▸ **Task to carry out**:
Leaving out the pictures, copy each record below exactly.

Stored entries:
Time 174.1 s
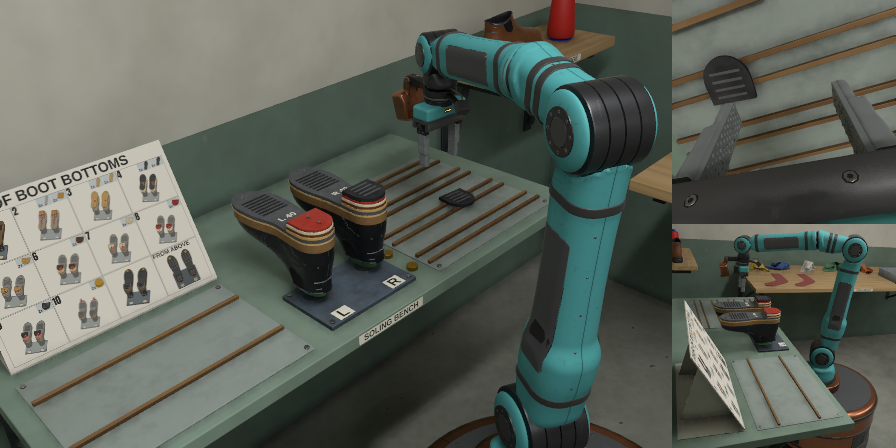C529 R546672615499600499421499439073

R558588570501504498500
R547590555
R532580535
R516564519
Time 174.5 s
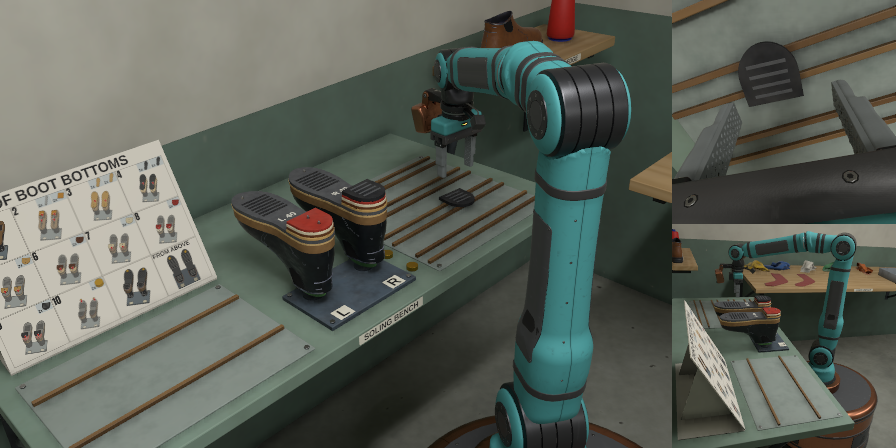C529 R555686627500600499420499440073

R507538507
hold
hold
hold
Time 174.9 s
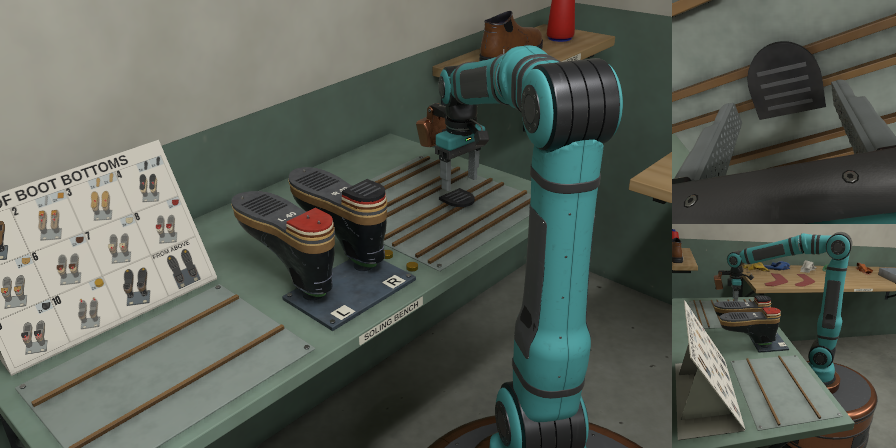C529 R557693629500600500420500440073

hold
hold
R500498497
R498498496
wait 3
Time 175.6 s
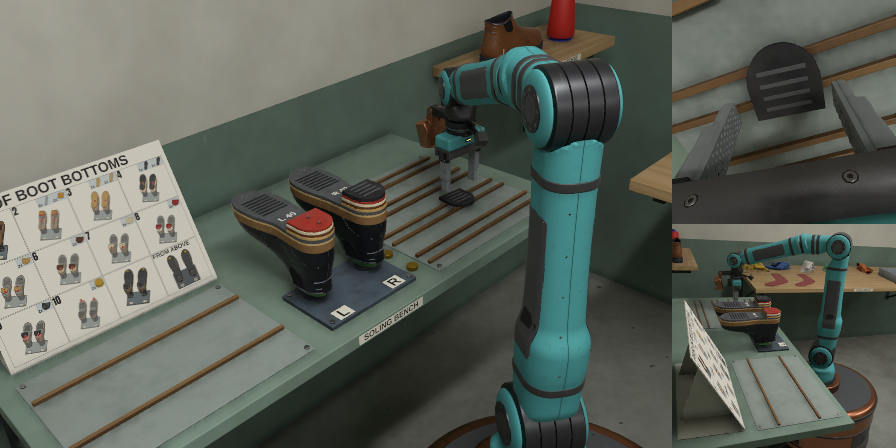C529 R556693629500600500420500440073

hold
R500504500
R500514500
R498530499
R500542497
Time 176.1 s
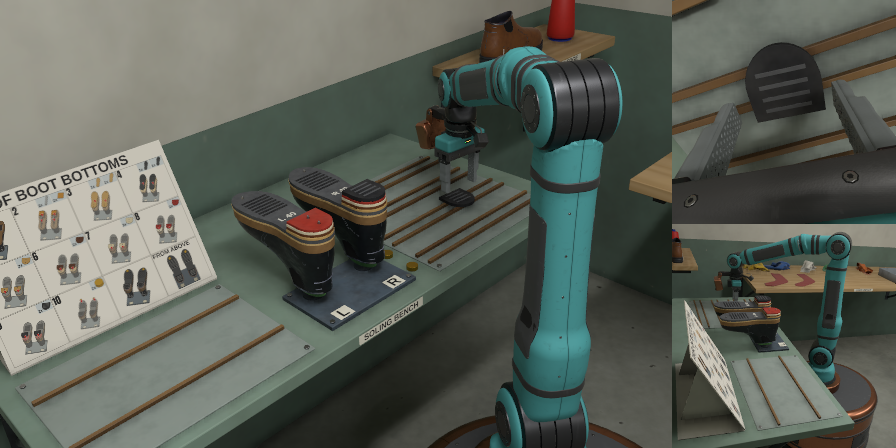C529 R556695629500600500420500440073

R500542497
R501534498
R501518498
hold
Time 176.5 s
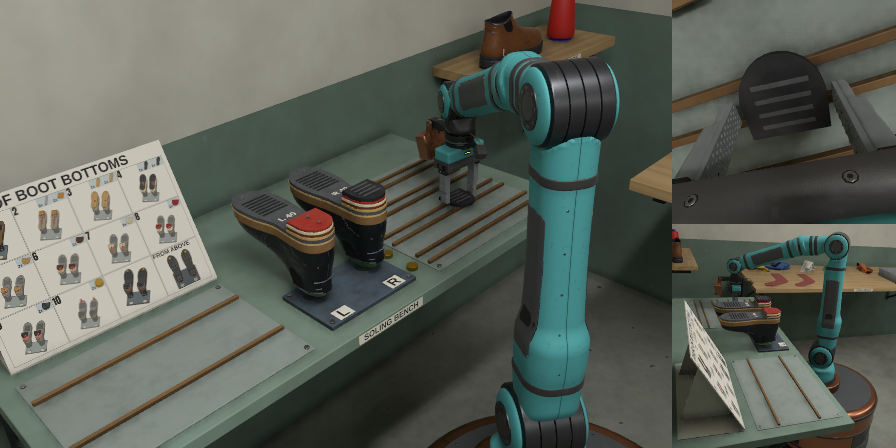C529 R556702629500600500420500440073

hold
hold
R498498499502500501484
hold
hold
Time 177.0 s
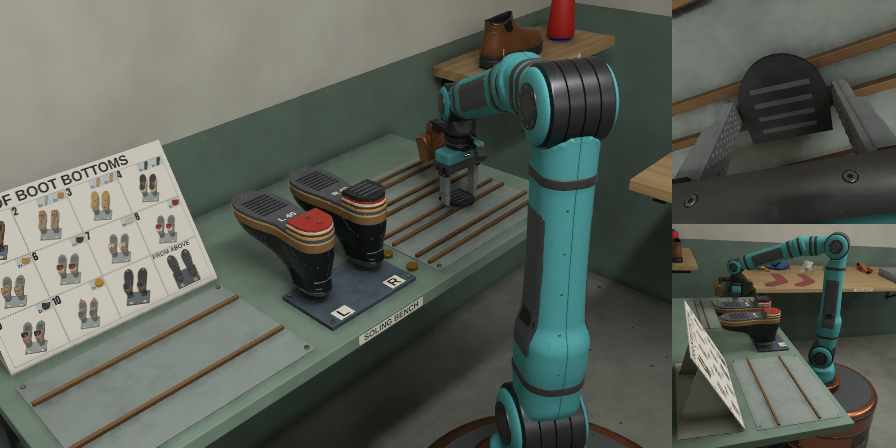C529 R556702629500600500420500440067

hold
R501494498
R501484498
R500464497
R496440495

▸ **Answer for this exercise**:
Time 174.1 s
C529 R546672615499600499421499439073

R558588570501504498500
R547590555
R532580535
R516564519
Time 174.5 s
C529 R555686627500600499420499440073

R507538507
hold
hold
hold
Time 174.9 s
C529 R557693629500600500420500440073

hold
hold
R500498497
R498498496
wait 3
Time 175.6 s
C529 R556693629500600500420500440073

hold
R500504500
R500514500
R498530499
R500542497
Time 176.1 s
C529 R556695629500600500420500440073

R500542497
R501534498
R501518498
hold
Time 176.5 s
C529 R556702629500600500420500440073

hold
hold
R498498499502500501484
hold
hold
Time 177.0 s
C529 R556702629500600500420500440067

hold
R501494498
R501484498
R500464497
R496440495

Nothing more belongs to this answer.